Percentiles: 99 percentiles split the data into 100 parts.

  • Normal distribution
Tip
set.seed(48)
x1 <- rnorm(1000, 20, 0.05)
x2 <- rgamma(1000, shape = 2, rate = 2)
df3 <- data.frame(x1, x2)

# density plot of age
ggplot(df3, aes(x = x1)) +
  geom_density(fill="steelblue4", color="#8fb4d9", 
               adjust = 1.5, alpha=0.6) +
  theme_minimal(base_size = 20)
Figure 15.5: Density plot of a normal distribution.
qqnorm(df3$x1, pch = 1, frame = FALSE)
qqline(df3$x1, col = "steelblue", lwd = 2)

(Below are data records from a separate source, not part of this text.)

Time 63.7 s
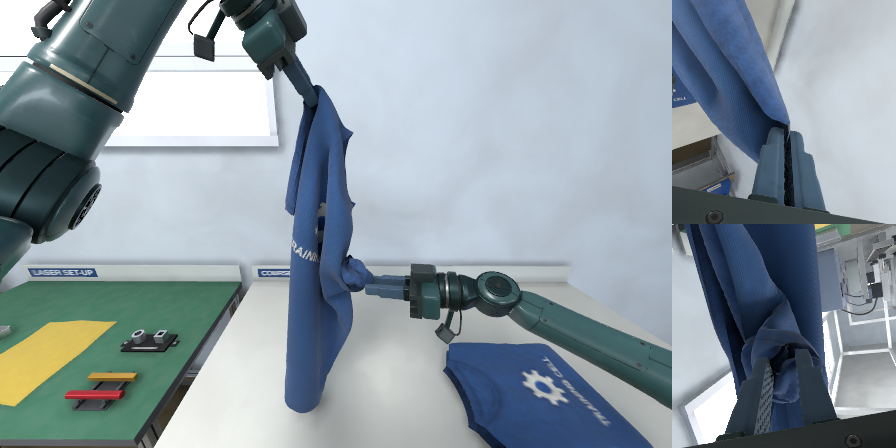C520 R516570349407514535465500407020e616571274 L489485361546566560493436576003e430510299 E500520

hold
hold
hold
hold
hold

Figure 15.6: Q-Q plot of a normal distribution.
ggqqplot(df3, "x1", conf.int = F) +
  stat_qq_line(color="blue")
Figure 15.7: Q-Q plot of a normal distribution.
  • Skewed distribution
Tip
# density plot of age
ggplot(df3, aes(x = x2)) +
  geom_density(fill="steelblue4", color="#8fb4d9", 
               adjust = 1.5, alpha=0.6) +
  theme_minimal(base_size = 20)
Figure 15.8: Density plot of a skewed distribution.
qqnorm(df3$x2, pch = 1, frame = FALSE)
qqline(df3$x2, col = "steelblue", lwd = 2)
Figure 15.9: Q-Q plot of a skewed distribution.
ggqqplot(df3, "x2", conf.int = F) +
  stat_qq_line(color="blue")
Figure 15.10: Q-Q plot of a skewed distribution.